Page MenuHomePhabricator

When a Phacility "rbak" device does not exist, backups can run twice and converge to a "successful" but inconsistent state
Closed, WontfixPublic

Description

See PHI2004. This is mostly a clerical issue:

  • If an rbak device does not exist, backups on the host will fail when they try to record that backups were created or pruned.
  • Backups will then retry and succeed, since they see the backup exists on disk (so they don't try to create it again) or no longer exists (so they don't try to prune it again). Since the disk state is already correct, they conclude no bookkeeping is required and exit successfully.

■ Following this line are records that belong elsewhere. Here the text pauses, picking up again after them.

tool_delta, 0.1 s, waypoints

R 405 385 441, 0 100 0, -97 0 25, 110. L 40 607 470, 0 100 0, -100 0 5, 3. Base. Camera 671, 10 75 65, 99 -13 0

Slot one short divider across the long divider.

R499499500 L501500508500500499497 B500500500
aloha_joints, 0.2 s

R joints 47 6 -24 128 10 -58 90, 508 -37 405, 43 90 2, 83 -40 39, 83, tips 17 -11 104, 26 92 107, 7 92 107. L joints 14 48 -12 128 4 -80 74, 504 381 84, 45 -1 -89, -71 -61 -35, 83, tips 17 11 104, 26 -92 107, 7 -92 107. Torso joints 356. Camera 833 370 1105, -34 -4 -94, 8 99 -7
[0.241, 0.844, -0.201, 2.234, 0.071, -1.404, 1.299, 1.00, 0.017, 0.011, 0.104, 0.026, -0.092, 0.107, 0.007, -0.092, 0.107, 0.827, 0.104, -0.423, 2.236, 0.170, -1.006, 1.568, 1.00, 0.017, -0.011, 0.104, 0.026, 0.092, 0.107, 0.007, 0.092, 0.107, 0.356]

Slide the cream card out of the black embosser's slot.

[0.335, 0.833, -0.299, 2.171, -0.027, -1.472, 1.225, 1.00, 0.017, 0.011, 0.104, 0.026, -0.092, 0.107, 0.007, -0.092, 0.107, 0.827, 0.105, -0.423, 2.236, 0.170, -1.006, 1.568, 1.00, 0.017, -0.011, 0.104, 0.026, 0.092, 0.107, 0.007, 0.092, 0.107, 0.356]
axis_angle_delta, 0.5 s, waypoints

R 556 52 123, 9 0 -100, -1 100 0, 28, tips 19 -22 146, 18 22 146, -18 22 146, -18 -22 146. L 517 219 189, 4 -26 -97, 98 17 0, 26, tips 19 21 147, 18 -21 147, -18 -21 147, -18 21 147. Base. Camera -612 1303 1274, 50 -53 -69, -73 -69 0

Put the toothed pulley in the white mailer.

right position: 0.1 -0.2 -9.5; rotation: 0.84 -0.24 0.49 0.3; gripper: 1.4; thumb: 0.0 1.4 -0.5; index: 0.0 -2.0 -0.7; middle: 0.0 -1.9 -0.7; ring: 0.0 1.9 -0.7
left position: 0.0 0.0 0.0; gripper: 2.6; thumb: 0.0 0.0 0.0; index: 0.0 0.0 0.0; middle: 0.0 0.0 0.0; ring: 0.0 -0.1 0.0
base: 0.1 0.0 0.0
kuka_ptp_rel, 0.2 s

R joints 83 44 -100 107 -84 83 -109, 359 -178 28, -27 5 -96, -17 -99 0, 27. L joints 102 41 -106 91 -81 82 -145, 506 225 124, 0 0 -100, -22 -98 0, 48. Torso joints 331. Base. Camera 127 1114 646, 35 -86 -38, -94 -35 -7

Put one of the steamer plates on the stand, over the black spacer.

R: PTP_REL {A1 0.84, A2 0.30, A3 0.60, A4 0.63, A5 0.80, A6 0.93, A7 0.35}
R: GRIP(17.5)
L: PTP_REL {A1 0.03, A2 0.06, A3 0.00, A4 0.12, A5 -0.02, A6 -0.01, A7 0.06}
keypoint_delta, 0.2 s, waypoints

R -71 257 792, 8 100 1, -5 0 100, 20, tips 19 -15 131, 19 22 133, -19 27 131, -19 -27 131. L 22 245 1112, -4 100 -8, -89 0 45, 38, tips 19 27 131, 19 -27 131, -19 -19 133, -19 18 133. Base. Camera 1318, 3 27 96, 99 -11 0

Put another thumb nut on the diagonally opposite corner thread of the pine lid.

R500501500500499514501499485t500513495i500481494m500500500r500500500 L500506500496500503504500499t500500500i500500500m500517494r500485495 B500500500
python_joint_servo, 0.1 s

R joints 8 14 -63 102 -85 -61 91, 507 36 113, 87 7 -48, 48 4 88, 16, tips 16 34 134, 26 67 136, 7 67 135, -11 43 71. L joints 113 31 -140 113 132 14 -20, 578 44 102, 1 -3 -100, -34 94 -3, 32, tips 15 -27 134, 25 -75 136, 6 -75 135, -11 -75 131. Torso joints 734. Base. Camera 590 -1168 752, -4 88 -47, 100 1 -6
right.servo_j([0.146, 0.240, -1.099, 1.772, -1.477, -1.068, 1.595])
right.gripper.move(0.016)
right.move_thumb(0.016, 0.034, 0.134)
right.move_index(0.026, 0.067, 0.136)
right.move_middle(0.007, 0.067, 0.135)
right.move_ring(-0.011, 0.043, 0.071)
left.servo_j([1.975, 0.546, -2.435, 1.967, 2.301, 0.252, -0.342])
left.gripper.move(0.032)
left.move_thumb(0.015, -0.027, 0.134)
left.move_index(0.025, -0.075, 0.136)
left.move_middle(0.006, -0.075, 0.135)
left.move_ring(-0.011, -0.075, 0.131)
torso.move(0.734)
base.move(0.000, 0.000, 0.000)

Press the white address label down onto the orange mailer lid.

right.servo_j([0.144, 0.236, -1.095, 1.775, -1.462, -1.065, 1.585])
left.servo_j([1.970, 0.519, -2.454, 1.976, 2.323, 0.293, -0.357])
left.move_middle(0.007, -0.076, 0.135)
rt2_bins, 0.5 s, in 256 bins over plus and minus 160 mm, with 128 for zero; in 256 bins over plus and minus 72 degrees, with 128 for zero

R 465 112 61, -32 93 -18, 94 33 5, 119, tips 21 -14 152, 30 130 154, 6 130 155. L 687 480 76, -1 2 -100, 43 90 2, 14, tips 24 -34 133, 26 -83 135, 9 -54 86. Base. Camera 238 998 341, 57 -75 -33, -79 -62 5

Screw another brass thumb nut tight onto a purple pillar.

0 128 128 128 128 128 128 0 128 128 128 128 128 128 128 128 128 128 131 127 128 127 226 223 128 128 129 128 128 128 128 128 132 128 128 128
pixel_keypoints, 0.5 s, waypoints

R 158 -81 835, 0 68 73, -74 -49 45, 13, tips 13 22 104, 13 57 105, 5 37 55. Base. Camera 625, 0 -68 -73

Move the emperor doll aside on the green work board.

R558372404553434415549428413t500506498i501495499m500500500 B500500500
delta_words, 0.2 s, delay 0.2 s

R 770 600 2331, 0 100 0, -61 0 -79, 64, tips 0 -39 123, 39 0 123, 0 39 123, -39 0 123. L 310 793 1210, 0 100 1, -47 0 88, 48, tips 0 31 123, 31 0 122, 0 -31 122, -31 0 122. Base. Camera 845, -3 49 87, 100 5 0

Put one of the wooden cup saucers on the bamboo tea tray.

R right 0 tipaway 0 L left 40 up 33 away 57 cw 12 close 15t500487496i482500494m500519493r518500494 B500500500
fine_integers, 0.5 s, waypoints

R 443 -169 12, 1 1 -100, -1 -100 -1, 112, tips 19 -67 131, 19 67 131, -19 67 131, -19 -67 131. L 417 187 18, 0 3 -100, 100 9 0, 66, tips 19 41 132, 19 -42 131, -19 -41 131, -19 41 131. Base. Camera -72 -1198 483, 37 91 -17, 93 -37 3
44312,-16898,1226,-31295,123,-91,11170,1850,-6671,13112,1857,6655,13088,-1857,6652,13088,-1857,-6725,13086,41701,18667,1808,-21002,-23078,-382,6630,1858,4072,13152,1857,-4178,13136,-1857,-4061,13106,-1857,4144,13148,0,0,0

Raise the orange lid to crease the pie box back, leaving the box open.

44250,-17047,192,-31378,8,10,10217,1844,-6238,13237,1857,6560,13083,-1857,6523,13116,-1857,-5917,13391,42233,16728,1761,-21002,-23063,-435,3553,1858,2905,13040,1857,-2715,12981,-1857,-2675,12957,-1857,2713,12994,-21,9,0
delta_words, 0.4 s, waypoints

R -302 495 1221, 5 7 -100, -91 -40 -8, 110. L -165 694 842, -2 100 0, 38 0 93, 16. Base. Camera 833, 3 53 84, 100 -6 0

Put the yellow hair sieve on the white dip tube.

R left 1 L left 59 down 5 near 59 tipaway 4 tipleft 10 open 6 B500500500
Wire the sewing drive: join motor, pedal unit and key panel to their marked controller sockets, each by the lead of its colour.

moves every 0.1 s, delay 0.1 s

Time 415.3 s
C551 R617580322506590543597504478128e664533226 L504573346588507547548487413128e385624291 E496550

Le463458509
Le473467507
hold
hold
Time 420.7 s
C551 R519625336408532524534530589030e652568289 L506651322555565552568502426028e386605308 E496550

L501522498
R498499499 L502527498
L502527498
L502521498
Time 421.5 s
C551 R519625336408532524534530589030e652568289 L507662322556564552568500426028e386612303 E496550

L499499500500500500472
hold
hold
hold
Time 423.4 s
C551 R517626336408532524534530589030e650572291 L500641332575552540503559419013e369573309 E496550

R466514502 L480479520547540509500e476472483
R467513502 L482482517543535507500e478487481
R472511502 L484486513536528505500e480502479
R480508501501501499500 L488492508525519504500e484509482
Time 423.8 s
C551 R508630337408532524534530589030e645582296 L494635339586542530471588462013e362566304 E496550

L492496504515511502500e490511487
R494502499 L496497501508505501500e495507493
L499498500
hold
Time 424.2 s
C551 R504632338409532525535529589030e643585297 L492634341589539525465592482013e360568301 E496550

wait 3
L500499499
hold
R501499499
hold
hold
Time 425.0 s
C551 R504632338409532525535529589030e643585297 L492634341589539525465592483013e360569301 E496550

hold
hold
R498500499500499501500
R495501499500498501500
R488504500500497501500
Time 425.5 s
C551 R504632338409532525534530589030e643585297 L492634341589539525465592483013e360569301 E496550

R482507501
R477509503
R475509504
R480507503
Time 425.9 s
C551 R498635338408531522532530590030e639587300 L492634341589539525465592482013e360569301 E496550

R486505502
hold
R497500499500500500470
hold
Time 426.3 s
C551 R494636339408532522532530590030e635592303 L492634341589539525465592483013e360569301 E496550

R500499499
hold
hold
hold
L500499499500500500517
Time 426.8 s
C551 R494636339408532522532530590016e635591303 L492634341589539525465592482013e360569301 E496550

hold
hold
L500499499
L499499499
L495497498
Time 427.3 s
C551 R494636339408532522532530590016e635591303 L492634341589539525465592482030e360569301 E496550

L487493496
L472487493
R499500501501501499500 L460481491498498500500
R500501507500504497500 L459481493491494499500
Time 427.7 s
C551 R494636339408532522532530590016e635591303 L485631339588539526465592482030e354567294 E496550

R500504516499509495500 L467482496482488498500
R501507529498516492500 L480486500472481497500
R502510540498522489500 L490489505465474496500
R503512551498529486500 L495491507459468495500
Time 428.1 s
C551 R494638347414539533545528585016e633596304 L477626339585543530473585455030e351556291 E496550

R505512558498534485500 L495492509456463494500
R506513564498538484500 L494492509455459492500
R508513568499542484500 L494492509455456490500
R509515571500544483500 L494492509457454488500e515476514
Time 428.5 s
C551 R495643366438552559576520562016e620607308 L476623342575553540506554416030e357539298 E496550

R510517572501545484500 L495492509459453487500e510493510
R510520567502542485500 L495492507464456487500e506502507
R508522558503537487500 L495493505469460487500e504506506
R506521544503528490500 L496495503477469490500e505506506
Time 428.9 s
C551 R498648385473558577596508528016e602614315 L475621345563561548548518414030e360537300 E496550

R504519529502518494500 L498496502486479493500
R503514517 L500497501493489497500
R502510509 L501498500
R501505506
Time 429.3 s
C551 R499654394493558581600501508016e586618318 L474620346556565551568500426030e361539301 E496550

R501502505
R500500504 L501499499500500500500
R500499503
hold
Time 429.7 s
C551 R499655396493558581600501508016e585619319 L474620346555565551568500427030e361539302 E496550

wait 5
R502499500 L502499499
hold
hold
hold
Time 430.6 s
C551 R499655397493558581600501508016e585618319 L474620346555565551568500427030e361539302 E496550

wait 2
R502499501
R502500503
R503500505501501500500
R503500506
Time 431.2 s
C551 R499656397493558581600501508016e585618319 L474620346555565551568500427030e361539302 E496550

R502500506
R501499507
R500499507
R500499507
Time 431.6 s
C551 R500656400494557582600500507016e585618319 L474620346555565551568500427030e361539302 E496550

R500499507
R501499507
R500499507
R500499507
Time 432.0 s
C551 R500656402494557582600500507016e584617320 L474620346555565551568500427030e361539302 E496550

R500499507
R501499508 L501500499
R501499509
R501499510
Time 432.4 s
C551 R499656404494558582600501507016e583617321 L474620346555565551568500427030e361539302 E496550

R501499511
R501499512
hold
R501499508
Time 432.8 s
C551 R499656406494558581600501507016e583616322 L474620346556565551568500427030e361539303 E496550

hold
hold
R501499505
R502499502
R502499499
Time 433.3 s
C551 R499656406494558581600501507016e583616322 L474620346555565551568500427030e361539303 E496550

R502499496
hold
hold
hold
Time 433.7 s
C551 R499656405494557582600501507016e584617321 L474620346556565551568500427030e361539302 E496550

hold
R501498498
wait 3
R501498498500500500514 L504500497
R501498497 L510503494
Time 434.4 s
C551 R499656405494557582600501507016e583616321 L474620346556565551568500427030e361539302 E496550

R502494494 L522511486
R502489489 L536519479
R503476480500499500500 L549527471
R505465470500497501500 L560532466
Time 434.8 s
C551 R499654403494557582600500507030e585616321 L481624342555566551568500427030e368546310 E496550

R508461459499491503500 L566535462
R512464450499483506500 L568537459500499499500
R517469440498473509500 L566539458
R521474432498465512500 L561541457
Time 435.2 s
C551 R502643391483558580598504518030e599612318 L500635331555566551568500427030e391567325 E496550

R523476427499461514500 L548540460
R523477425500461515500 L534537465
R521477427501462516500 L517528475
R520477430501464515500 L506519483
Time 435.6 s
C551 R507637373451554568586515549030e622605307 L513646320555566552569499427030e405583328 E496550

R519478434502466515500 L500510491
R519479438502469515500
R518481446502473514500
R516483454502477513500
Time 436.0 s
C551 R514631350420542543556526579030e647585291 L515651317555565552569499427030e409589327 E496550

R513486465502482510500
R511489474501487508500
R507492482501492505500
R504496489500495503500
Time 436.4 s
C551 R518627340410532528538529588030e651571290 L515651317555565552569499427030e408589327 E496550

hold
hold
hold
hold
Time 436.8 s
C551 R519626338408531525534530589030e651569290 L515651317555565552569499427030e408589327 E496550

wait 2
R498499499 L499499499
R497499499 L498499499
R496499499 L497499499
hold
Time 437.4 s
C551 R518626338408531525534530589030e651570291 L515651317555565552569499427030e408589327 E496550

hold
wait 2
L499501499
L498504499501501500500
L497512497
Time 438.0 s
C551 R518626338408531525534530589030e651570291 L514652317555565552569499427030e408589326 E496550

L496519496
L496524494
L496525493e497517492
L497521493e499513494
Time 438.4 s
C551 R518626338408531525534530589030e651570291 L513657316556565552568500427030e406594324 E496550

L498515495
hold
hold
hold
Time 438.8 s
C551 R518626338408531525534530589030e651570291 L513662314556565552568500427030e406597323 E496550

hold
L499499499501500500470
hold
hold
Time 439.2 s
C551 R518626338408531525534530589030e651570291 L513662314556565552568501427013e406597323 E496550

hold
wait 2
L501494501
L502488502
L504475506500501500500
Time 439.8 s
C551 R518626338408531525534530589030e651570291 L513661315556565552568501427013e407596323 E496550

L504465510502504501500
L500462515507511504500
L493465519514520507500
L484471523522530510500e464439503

The net effect is that we get an out-of-date view in the web record of backups, but everything ultimately works fine.

This system could be made "more atomic", although the outcome here is approximately the least bad failure. It's good that Almanac failures don't prevent backups from being written, and don't send the system into a death spiral where it repeatedly writes more and more copies of the same backups forever, etc.

For now, I expect to simply fix the affected Almanac definitions.

Event Timeline

epriestley triaged this task as Wishlist priority.Feb 24 2021, 10:03 PM
epriestley created this task.
epriestley claimed this task.
  • Hosts in the repo class are now build by Piledriver (see T13630), which automatically creates the rbak device entries, so this error isn't likely to occur again.
  • I also don't expect to launch any more hosts.

So I don't expect to fix this.